Gisborne District Council officers found a pump, hose and irrigation equipment running into Te Whare wetlands in February last year. Photo / Supplied - LDR
By Alice Angeloni, Local Democracy Reporter
An East Cape pharmaceutical company has been fined $28,000 for planting in and taking water from a "regionally significant wetland" without consent.
Tairāwhiti Pharmaceuticals has been convicted of modifying and taking water from Te Whare Wetlands in breach of the Resource Management Act after Gisborne District Council laid charges.
In sentencing at Gisborne District Court yesterday (Thursday, July 23), Judge Brian Dwyer said he believed Tairāwhiti Pharmaceuticals director Mark Kerr "genuinely didn't know" he was planting 3.1 hectares of mānuka through a protected area.
But the need for water take permits was "very common", he said.
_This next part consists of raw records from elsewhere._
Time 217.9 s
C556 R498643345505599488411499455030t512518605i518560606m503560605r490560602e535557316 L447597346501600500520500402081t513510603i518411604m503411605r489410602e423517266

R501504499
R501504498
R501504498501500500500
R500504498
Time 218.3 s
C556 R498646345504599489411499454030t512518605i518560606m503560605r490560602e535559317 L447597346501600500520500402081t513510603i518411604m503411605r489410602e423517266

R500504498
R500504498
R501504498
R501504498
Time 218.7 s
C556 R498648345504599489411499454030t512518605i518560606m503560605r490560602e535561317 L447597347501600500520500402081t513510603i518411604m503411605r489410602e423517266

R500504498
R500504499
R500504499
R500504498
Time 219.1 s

Wetlands in the Gisborne region have been reduced to 1.75 percent of their original extent.
According to a summary of facts, Tairāwhiti Pharmaceuticals used a tractor to disc and harrow about 30 hectares of land near Te Araroa to create "uniform terrain" before planting 200,000 mānuka trees from November 2019.
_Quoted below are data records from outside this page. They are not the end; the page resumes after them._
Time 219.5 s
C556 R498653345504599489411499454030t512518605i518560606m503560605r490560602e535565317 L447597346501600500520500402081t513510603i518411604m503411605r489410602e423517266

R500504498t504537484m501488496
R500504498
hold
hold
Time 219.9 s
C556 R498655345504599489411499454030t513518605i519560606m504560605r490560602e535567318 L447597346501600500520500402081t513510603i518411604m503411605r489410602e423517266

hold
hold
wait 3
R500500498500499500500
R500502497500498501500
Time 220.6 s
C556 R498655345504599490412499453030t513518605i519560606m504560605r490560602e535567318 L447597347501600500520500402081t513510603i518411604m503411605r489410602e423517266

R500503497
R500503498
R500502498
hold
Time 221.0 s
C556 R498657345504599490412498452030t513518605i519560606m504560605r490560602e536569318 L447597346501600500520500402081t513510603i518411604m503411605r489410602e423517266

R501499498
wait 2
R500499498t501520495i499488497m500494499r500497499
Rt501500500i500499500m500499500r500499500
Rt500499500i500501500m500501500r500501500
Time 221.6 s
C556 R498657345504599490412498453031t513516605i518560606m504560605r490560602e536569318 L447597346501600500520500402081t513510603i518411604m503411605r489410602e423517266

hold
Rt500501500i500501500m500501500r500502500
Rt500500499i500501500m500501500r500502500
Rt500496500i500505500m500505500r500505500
About 3.1 hectares of the plantation were within the Te Whare Wetlands protection management area and at least 1.5 hectares of wetland vegetation was affected.
The company also excavated 460 metres of channels in the wetlands to reduce flooding of its mānuka plantation, which has been used to produce mānuka oil at its Te Araroa factory.
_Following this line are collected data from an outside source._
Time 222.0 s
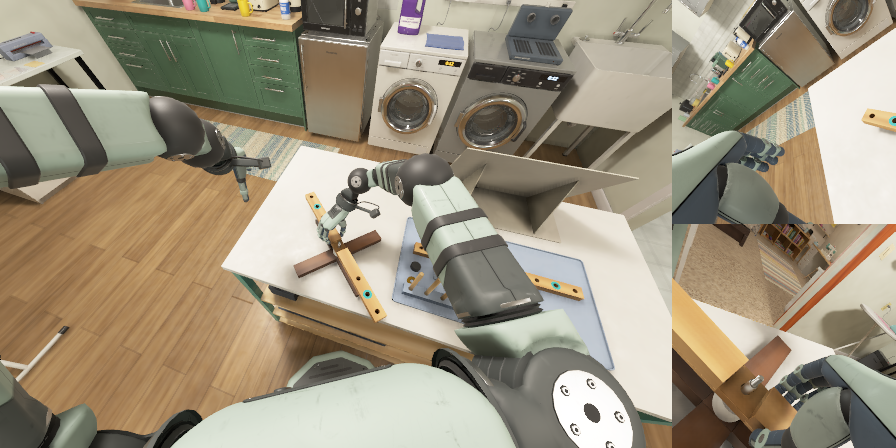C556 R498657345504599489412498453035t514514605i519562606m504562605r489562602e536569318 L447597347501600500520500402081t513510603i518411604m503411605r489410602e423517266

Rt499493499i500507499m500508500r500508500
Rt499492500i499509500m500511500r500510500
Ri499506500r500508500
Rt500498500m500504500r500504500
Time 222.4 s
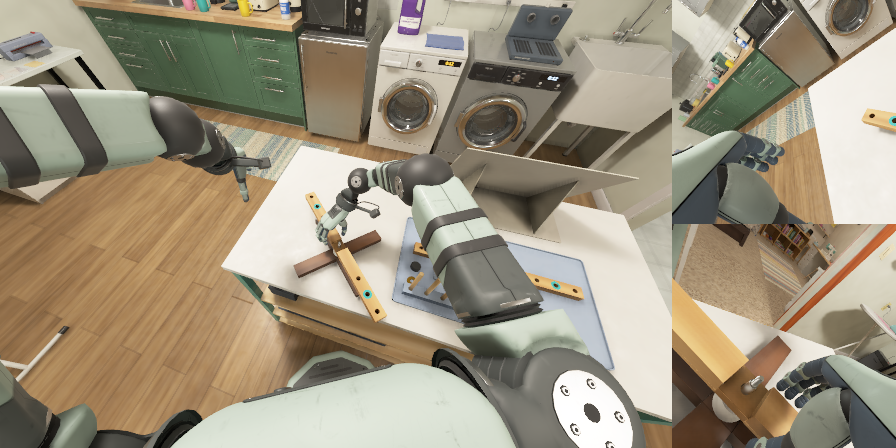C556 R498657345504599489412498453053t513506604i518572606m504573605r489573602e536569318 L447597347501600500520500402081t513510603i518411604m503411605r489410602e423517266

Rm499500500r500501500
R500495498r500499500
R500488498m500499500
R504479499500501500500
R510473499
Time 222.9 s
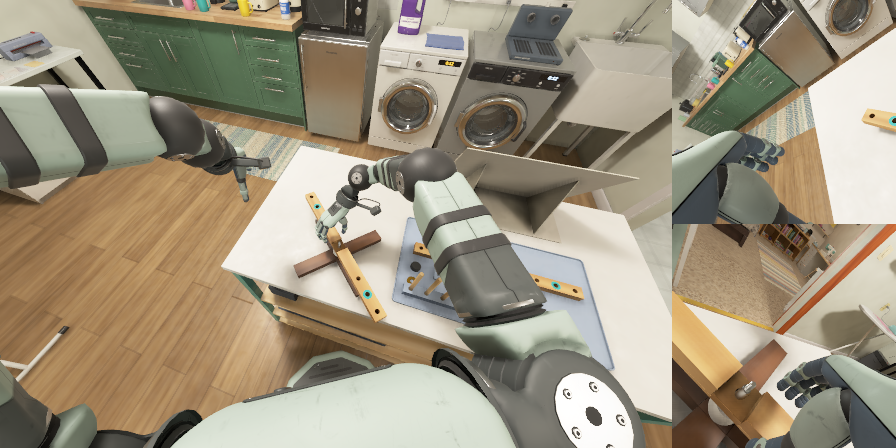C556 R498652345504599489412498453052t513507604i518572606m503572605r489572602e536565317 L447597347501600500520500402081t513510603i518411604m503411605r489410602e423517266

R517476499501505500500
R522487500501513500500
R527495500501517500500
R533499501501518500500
Tairāwhiti Pharmaceuticals took between 3000 and 5000 litres of water from the wetlands to irrigate the young crop over about 50 days in January and February 2020.
Lawyer Adam Hopkinson, prosecuting on behalf of the council, argued there had been a "high degree of carelessness".
Given the company had been operating the mānuka factory for 26 years, it "should have been aware" of the regionally-significant Te Whare wetlands, Hopkinson said.
Tairāwhiti Pharmaceuticals had also obtained five water take permits in the past.
As the planting was commercially motivated, Kerr should have been aware of his legal obligations under the RMA and should have sought expert advice or contacted the council, Hopkinson said.
"A defence of ignorance doesn't stack up," he said.
Lawyer Matt Atkinson, defending Tairāwhiti Pharmaceuticals, said the wetland was "severely degraded" and prior to this, it had 300 cattle grazing on it.
There were no fences, no water troughs and the cattle would wade through, drink from and excrete into the wetland.
Tairāwhiti Pharmaceuticals had been quite careful to not plant in the areas that were visibly more "high quality", Atkinson said.
Ecologists representing the company and the council had agreed that the mānuka could stay in place.
"It's hard to see this isn't an overall improvement to the way it was," he said.
The company's response had been exemplary — fully co-operating with the council and voluntarily taking steps to remediate the area.
It had filled in the drains and was committed to putting up a fence when it could be agreed with the landowners.
Atkinson argued there was no need for deterrence because it was a "genuine mistake".
He said it was a small company formed to provide economic and employment opportunities to the community, rather than a corporate that was "out to make money".
Judge Dwyer said wetlands were a "diminishing environment" and degradation of even small areas had an impact.
In sentencing, he took a starting point of $40,000 for both charges and allowed a 30 percent discount for early guilty pleas and previous good character.